Seattle skyline, pretty as ever. We stayed at the Hyatt, and our window looked out on the Space Needle. It's kind of hypnotic to watch the elevators going up and down. From a distance the flag on top looked like a giant bird, maybe even a pterodactyl. But it was really just a Seahawks flag.
Saturday morning we walked down to Pike Place Market and arrived as many of the stalls were just setting up for the day.
For some inexplicable reason, we both were hailed as "cool" while at the market. For me, it was in the little tea and spice shop were we bought apricot and huckleberry tea. I was wearing my Cityscape sweater, and not one, not two, but three different shop workers thought it was amazing. Yeah, it felt good. For Steve, it was in the little quilt shop, where he showed the owners his app for identifying unknown songs - soundhorn, I think it's called? They both thought that was amazing. Well, it is, actually, it would be all I needed for a very long evening's entertainment. But the point was, we were both considered cool... in Seattle, the epicenter of cool. I know it won't last, but we did enjoy the experience.
Steve needs reminders to take pictures with his phone camera, but when he can, he always includes a highway. It was unusually sunny and clear, but a bit cold. We did a lot of walking.
After the market and lunch at Starbucks (thanks, students, for the Christmas gift cards!) we took in the Asian Art Museum. Lots of neat stuff there. I liked the guardian camels, donated "for the enjoyment of the children of Seattle." There was a cool conservatory building nearby, with carnivorous pitcher plants and tropical orchids of breathtaking beauty. Then we took in a concert of Celtic music, which was quite nice. Turns out it was the farewell concert for a local group that specialized in Scots Gaelic, and the opening act was a young artist, Kyle Carey, who combines Gaelic with Americana in a fascinating way.

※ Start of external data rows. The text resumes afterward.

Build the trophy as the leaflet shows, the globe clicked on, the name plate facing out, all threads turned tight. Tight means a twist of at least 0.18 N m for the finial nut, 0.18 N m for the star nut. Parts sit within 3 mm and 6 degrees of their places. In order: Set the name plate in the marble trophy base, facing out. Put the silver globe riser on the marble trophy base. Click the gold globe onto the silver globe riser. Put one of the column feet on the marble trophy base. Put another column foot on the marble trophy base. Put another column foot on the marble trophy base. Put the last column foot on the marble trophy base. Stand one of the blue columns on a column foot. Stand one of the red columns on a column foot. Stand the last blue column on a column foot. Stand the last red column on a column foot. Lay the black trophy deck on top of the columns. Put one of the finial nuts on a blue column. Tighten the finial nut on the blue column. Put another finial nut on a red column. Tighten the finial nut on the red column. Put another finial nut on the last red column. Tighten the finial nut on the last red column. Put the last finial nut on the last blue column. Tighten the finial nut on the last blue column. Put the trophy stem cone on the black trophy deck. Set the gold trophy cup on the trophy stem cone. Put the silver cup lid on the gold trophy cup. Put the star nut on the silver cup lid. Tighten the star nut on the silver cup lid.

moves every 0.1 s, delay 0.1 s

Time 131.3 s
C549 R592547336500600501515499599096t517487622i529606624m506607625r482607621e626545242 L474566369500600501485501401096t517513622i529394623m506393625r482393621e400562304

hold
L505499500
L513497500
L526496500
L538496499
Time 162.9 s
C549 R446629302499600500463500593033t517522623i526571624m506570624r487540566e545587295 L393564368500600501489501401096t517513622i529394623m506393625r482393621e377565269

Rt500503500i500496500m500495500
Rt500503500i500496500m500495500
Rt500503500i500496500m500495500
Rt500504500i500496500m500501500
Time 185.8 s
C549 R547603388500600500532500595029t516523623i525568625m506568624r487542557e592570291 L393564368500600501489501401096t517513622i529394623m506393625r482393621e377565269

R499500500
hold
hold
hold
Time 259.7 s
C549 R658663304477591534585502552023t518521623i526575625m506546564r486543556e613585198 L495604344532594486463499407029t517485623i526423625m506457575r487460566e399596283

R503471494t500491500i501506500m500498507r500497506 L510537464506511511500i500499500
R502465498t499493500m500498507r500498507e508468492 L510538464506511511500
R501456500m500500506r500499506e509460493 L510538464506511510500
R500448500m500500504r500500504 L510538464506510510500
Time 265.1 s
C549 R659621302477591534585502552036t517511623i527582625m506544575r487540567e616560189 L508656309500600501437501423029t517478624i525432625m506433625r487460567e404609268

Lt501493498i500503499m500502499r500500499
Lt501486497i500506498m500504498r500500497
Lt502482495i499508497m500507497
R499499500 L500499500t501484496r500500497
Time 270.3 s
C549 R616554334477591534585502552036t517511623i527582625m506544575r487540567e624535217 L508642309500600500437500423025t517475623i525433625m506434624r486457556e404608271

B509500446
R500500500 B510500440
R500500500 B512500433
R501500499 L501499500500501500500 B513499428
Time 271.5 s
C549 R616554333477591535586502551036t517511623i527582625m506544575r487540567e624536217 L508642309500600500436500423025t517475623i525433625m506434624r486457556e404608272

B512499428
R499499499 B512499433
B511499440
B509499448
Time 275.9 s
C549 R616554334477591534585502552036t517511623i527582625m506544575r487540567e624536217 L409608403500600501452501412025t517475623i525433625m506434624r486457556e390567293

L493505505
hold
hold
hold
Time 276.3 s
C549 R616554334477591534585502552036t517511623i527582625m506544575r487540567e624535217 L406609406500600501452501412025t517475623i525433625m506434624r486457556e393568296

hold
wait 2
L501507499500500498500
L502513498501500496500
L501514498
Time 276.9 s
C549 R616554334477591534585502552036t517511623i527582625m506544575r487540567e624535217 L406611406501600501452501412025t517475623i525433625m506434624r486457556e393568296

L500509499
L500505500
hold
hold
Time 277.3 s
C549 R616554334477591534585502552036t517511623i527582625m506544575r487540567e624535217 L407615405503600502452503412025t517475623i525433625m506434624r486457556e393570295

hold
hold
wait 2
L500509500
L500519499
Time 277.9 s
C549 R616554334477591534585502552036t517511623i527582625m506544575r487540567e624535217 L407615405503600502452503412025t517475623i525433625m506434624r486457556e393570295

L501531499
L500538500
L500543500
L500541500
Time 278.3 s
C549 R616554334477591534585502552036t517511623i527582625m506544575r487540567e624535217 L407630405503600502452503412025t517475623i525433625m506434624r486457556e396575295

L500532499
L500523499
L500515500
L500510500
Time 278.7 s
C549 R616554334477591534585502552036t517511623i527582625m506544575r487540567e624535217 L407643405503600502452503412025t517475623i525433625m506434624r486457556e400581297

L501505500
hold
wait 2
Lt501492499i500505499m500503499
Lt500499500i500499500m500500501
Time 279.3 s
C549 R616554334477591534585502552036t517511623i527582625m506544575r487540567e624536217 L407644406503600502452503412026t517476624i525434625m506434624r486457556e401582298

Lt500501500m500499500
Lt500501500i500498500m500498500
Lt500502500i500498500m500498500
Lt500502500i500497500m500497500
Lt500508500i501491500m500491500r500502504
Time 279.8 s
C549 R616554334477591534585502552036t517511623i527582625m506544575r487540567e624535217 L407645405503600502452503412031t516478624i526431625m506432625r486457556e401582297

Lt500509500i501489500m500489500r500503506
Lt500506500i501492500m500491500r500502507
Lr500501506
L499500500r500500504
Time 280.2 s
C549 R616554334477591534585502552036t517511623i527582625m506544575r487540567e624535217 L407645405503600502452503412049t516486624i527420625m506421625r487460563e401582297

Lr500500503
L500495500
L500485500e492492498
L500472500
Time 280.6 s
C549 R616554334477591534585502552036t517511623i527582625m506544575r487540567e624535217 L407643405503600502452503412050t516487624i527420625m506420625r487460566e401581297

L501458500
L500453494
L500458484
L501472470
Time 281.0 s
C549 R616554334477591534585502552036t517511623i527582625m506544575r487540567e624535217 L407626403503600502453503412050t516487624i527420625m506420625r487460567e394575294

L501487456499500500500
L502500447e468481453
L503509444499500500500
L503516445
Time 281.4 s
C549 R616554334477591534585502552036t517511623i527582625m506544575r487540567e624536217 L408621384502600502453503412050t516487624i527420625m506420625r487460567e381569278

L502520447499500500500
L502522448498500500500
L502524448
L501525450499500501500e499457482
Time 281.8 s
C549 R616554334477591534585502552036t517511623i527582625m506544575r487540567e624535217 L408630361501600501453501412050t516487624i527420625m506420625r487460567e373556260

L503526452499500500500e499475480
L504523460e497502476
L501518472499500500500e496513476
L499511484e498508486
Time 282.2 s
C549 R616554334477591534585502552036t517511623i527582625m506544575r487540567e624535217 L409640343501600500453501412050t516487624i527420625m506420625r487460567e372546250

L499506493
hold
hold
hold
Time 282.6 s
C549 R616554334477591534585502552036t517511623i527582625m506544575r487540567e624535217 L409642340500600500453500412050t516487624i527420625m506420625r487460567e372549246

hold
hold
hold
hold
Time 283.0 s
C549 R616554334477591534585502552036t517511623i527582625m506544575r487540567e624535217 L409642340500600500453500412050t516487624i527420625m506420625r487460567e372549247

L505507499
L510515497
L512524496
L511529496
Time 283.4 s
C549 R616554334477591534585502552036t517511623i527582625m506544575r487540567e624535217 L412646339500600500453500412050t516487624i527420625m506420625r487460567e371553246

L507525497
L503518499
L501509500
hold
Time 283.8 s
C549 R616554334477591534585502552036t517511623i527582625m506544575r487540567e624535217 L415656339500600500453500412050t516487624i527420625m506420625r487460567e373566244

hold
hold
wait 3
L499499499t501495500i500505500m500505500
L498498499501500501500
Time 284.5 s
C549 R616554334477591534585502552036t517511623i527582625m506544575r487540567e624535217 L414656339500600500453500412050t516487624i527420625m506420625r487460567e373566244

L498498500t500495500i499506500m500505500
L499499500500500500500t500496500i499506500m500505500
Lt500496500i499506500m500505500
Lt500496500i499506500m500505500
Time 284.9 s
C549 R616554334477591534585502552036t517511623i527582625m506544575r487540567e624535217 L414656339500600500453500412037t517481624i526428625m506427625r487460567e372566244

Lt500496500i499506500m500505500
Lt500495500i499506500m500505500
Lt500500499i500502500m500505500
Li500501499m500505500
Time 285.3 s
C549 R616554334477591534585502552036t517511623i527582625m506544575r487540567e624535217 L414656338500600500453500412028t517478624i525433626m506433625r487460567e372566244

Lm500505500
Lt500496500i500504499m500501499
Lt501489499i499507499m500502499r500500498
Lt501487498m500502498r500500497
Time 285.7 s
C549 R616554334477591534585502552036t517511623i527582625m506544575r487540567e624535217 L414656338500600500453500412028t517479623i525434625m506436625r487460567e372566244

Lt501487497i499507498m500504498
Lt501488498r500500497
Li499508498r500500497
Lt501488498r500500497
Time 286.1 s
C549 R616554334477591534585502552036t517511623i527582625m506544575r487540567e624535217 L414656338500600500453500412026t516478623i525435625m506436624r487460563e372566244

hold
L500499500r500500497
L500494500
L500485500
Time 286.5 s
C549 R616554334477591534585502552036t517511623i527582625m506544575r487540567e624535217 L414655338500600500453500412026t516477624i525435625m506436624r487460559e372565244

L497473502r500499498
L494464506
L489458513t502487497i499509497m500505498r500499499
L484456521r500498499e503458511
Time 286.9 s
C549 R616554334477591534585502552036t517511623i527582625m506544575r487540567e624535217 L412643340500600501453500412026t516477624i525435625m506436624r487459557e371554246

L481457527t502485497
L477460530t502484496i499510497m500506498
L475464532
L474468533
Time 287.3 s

Sunday morning we broke out of our mold and visited Mars Hill, something I've always been curious about. Okay, check that off the bucket list. The sermon was good, and I actually preferred the indie rock style music to what passes for worship music at a lot of modern churches. But once is probably enough.
Then it was back to the wars on Monday. Oh, what a Monday! Worries about students' academic performance, backlog of grading. Then the kicker. I had taken advantage of the half hour assembly period to print out and copy quizzes and final exams. When I got back to my computer I figured I had just enough time to click on one link... but then my browser froze up for a minute, and I looked down to do some grading while it unfroze. I made a little plinking sound, and I looked up to be notified that antivirus had detected and neutralized a Trojan Horse, nothing to be concerned about. Then the next thing I knew, I was staring at myself on my screen in a kind of "mug shot." Framed around it was a stern warning that I had been caught downloading information illegally and my computer was locked and my personal information would be handed over to the FBI unless I clicked the little green button to pay the fine. My own webcam had been hijacked and turned against me.
Okay, I'm not that stupid, thank you very much. Nor do I have a guilty conscience because I do not download anything illegally. I did what any techically-unproficient knows to do, I rebooted. Still there. Then I called Steve. He was in a meeting but said he would try to deal with it in the afternoon, but when I got home maybe Daniel could try alt-F4 or something like that. Then I had to teach my last class, and then I had teacher's meeting, and then I had to go to the doctor for my annual exam (which was more like my quadrennial exam ... I'm telling you, it was one of those epic Mondays!) When I finally got home Daniel took one look at the laptop and went into Nerd Herd mode. I left him to it, but it was like anxiously pacing back and forth while your loved one is in surgery. Apparently this is the kind of virus that replicates itself, renames itself randomly, and plants itself in several places, and it has little minion malware offshoots that also seek to cause havoc. I guess the technical name for it is ransomware, because it holds your computer for ransom. I'd been having trouble with the firewall turning itself off for the last few weeks; don't know if that was related, but it might certainly be how it got on in the first place. Daniel continued to debug and run system restores and virus scans and malware scans for a good 28 hours from diagnosis to the time late this afternoon when he pronounced the all-clear (at some point late yesterday, he got that stubborn look on his face that I know so well from other members of the family and pronounced that now it was a personal challenge!). I had to go to school computer-less today, which wasn't all that bad because I rarely have time to do more than check messages anyway.
And the absolute cherry on the top of Monday was when I showed up at Starbucks for knit night and no other knitters were there. I ordered my tall decaf vanilla spice latte to go and came home, tucked myself in bed, and knitted and read until I fell asleep early.
So I hope you understand why Kathy was not on the blog yesterday. All political commentary, book reviews, and knitting and quilting updates will have to wait until the laptop and I recover from Monday.